Le réalisateur, Lambert Hillyer, est avant tout un grand réalisateur de western, tournant des classiques comme LA REVELATION de 1917 ou LA CARAVANE de 1919 avec William S. Hart, grande vedette du genre au temps du muet. Au milieu des années trente, il filme pour Universal LE RAYON INVISIBLE, œuvre fantastique interprétée par les deux stars Boris Karloff et Bela Lugosi. On lui confie aussitôt après la réalisation de LA FILLE DE DRACULA.

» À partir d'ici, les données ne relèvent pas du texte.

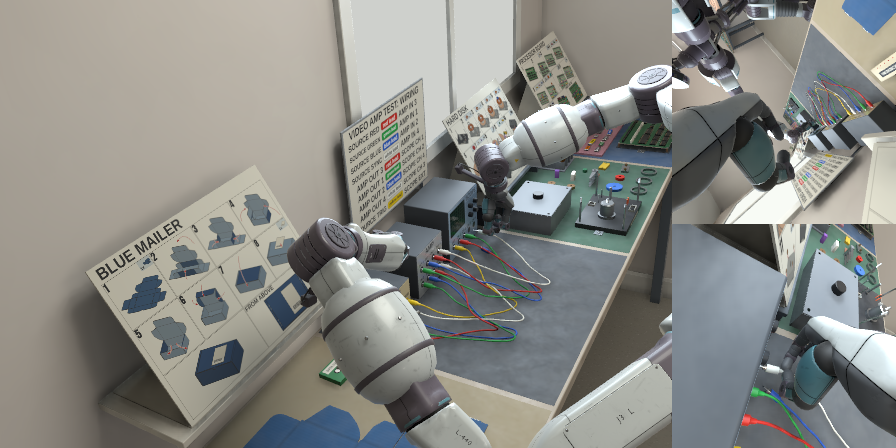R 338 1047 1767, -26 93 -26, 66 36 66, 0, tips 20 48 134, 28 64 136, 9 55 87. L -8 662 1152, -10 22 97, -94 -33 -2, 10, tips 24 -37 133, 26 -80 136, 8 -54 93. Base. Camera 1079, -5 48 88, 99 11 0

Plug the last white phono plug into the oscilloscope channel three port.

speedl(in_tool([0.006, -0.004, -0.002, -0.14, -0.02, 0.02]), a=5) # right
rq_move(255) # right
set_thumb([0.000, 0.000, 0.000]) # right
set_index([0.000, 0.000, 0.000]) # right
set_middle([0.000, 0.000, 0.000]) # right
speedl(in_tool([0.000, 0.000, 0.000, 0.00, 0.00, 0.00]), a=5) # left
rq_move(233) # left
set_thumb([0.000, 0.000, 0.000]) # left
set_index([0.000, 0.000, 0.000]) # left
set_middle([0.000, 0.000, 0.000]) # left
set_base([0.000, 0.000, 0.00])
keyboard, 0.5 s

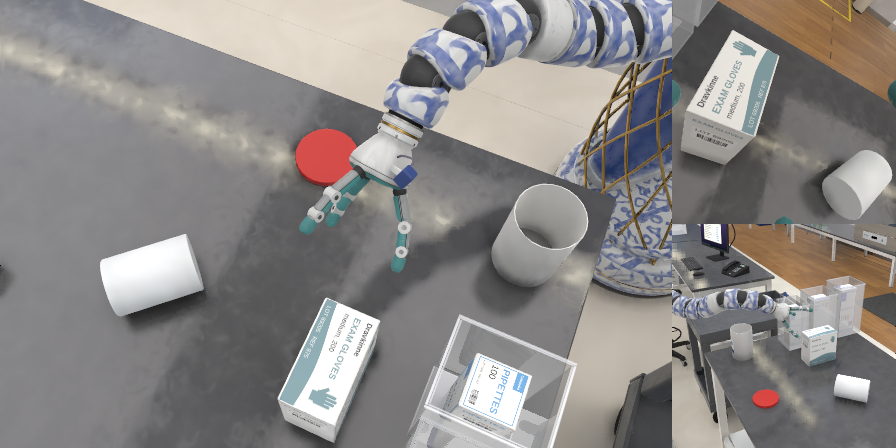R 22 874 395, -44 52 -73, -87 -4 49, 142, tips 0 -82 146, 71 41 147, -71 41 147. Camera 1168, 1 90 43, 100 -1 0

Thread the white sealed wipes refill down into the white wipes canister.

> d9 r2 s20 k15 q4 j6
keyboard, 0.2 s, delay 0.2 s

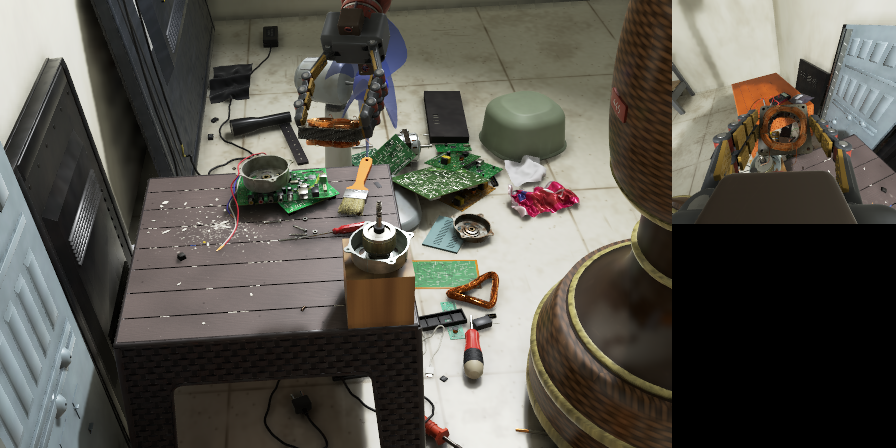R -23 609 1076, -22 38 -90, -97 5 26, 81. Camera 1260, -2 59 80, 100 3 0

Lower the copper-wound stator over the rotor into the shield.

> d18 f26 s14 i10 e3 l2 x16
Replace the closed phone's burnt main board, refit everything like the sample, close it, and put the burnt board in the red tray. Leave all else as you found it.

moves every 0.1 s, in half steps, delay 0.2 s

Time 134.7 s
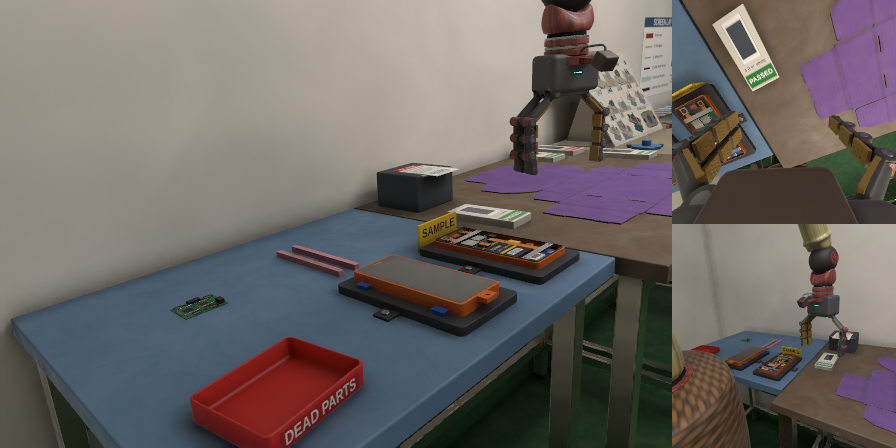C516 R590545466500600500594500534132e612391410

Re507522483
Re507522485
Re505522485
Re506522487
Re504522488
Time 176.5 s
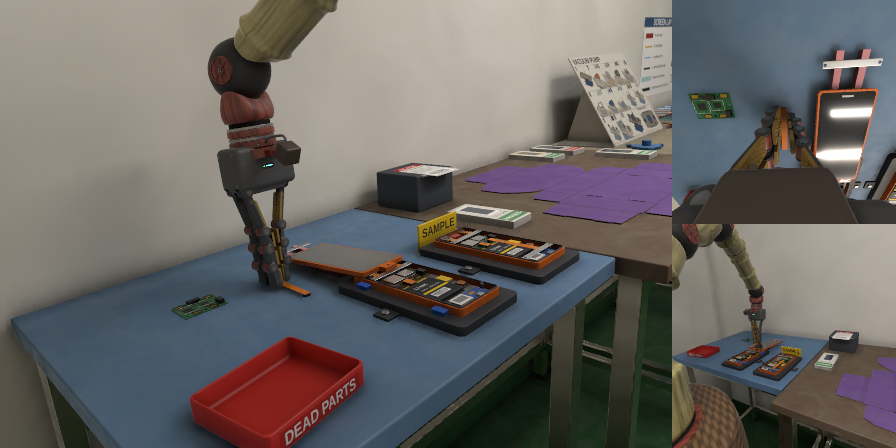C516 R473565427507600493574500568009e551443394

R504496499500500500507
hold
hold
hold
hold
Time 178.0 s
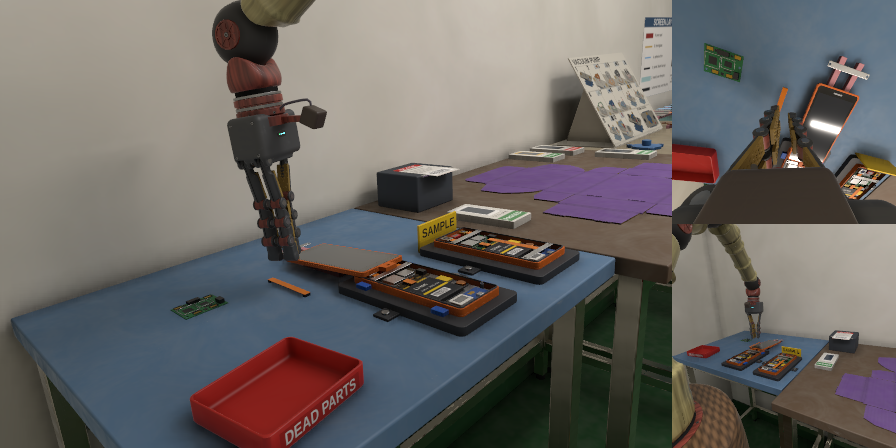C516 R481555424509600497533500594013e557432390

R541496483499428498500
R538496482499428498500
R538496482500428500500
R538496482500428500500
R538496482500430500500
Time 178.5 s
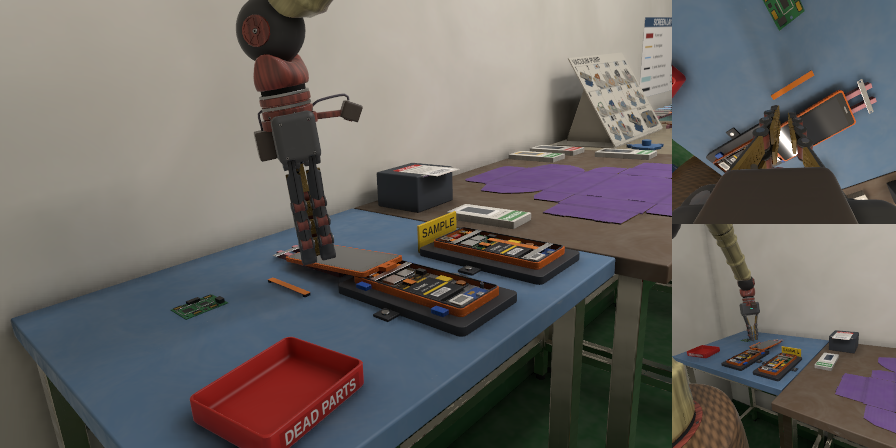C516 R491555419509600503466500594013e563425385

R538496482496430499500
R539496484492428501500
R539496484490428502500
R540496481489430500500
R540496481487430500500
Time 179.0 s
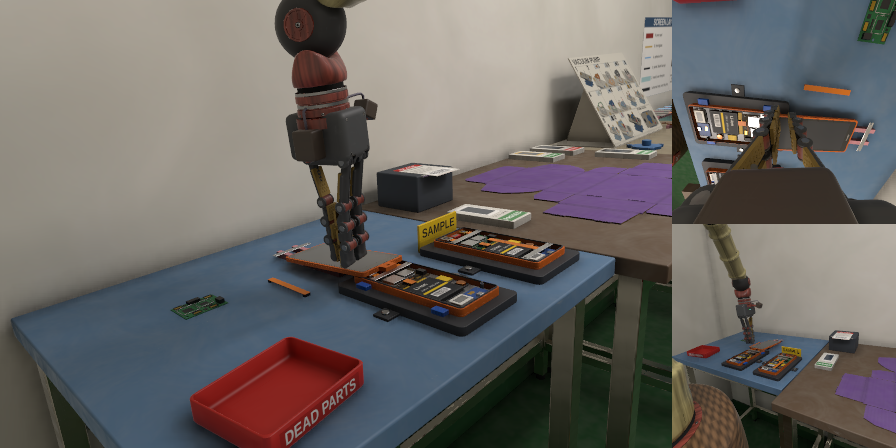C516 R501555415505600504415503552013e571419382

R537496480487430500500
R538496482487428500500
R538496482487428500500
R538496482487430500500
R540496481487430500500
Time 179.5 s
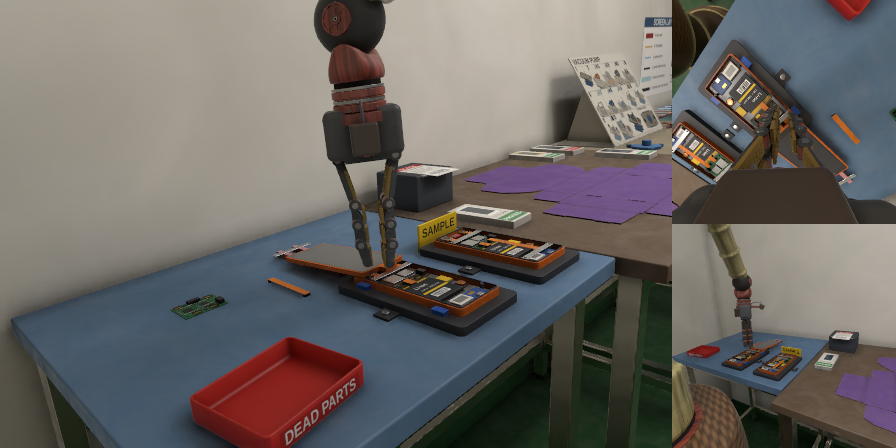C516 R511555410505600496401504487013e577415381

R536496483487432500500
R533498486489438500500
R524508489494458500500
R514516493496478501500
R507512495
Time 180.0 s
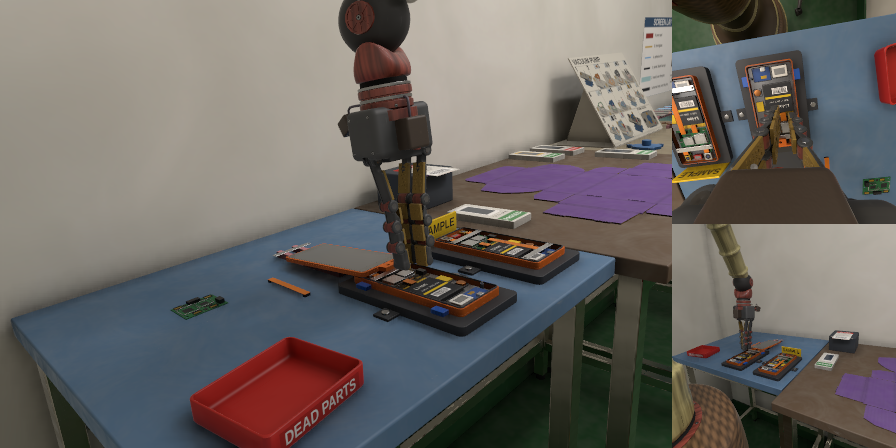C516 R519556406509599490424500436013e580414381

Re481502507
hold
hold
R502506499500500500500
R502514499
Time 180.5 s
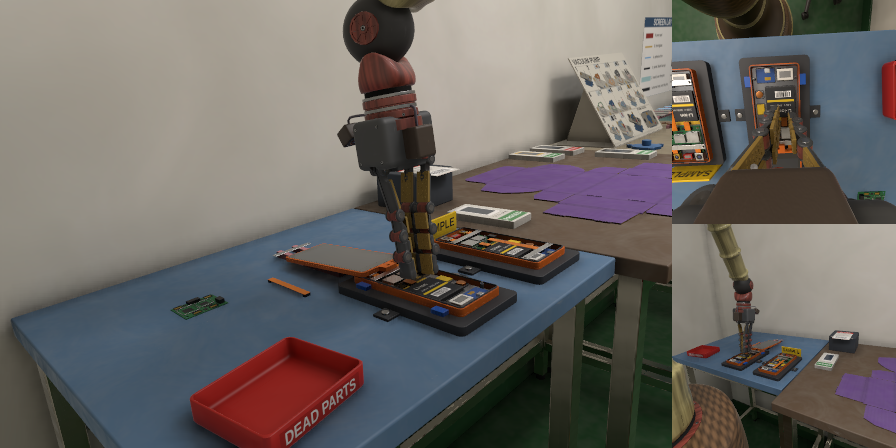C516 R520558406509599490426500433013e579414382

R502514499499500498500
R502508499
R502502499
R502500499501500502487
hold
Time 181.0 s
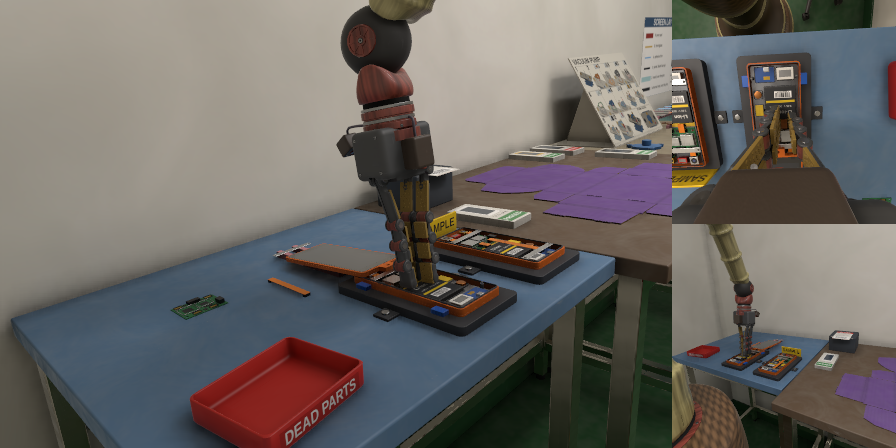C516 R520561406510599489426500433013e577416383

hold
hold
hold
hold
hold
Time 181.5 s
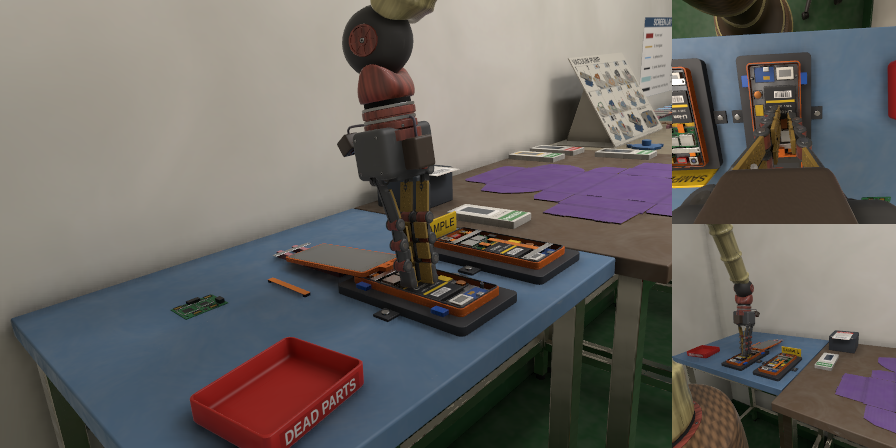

Le rôle-titre est tenu par Gloria Holden, comédienne de théâtre d'origine britannique qui commence sa carrière hollywoodienne cette année-là. Comme elle est inconnue du grand public, Universal peut promouvoir ce film en entourant son interprète principale d'un épais et inquiétant mystère (comme cela a été le cas pour Lugosi dans DRACULA, Karloff dans FRANKENSTEIN ou Claude Rains dans L'HOMME INVISIBLE). On retrouve Gloria Holden l'année suivante dans l'immense succès LA VIE D'EMILE ZOLA de William Dieterle, mais le reste de sa carrière se cantonnera essentiellement à des seconds rôles.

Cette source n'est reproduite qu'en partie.